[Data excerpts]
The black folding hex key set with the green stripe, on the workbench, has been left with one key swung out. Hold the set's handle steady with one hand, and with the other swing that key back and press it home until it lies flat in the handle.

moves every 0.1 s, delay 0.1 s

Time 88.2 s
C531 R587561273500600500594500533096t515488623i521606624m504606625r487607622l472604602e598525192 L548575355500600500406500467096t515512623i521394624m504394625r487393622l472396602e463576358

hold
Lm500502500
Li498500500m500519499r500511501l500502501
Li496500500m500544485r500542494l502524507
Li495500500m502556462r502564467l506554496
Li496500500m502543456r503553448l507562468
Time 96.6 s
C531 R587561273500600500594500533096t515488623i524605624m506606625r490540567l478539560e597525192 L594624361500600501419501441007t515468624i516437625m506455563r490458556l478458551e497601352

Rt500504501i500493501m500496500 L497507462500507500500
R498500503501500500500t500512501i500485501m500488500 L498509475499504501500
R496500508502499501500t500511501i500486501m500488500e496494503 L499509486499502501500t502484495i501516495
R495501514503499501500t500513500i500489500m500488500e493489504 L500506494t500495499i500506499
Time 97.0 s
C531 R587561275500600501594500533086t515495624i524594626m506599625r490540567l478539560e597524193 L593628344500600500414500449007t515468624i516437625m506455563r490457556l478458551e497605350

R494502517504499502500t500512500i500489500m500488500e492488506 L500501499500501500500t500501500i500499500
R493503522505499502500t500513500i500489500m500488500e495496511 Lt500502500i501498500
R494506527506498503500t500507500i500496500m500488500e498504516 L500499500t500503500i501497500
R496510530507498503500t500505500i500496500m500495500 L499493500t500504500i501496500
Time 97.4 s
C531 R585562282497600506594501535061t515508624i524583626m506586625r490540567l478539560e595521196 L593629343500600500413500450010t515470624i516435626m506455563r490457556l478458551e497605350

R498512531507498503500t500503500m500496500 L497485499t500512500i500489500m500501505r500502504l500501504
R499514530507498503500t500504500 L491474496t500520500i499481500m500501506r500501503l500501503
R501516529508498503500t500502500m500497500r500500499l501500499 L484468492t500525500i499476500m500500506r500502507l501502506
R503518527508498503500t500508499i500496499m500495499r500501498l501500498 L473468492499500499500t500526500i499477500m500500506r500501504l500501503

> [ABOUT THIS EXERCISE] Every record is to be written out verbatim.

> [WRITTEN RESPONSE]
The black folding hex key set with the green stripe, on the workbench, has been left with one key swung out. Hold the set's handle steady with one hand, and with the other swing that key back and press it home until it lies flat in the handle.

moves every 0.1 s, delay 0.1 s

Time 88.2 s
C531 R587561273500600500594500533096t515488623i521606624m504606625r487607622l472604602e598525192 L548575355500600500406500467096t515512623i521394624m504394625r487393622l472396602e463576358

hold
Lm500502500
Li498500500m500519499r500511501l500502501
Li496500500m500544485r500542494l502524507
Li495500500m502556462r502564467l506554496
Li496500500m502543456r503553448l507562468
Time 96.6 s
C531 R587561273500600500594500533096t515488623i524605624m506606625r490540567l478539560e597525192 L594624361500600501419501441007t515468624i516437625m506455563r490458556l478458551e497601352

Rt500504501i500493501m500496500 L497507462500507500500
R498500503501500500500t500512501i500485501m500488500 L498509475499504501500
R496500508502499501500t500511501i500486501m500488500e496494503 L499509486499502501500t502484495i501516495
R495501514503499501500t500513500i500489500m500488500e493489504 L500506494t500495499i500506499
Time 97.0 s
C531 R587561275500600501594500533086t515495624i524594626m506599625r490540567l478539560e597524193 L593628344500600500414500449007t515468624i516437625m506455563r490457556l478458551e497605350

R494502517504499502500t500512500i500489500m500488500e492488506 L500501499500501500500t500501500i500499500
R493503522505499502500t500513500i500489500m500488500e495496511 Lt500502500i501498500
R494506527506498503500t500507500i500496500m500488500e498504516 L500499500t500503500i501497500
R496510530507498503500t500505500i500496500m500495500 L499493500t500504500i501496500
Time 97.4 s
C531 R585562282497600506594501535061t515508624i524583626m506586625r490540567l478539560e595521196 L593629343500600500413500450010t515470624i516435626m506455563r490457556l478458551e497605350

R498512531507498503500t500503500m500496500 L497485499t500512500i500489500m500501505r500502504l500501504
R499514530507498503500t500504500 L491474496t500520500i499481500m500501506r500501503l500501503
R501516529508498503500t500502500m500497500r500500499l501500499 L484468492t500525500i499476500m500500506r500502507l501502506
R503518527508498503500t500508499i500496499m500495499r500501498l501500498 L473468492499500499500t500526500i499477500m500500506r500501504l500501503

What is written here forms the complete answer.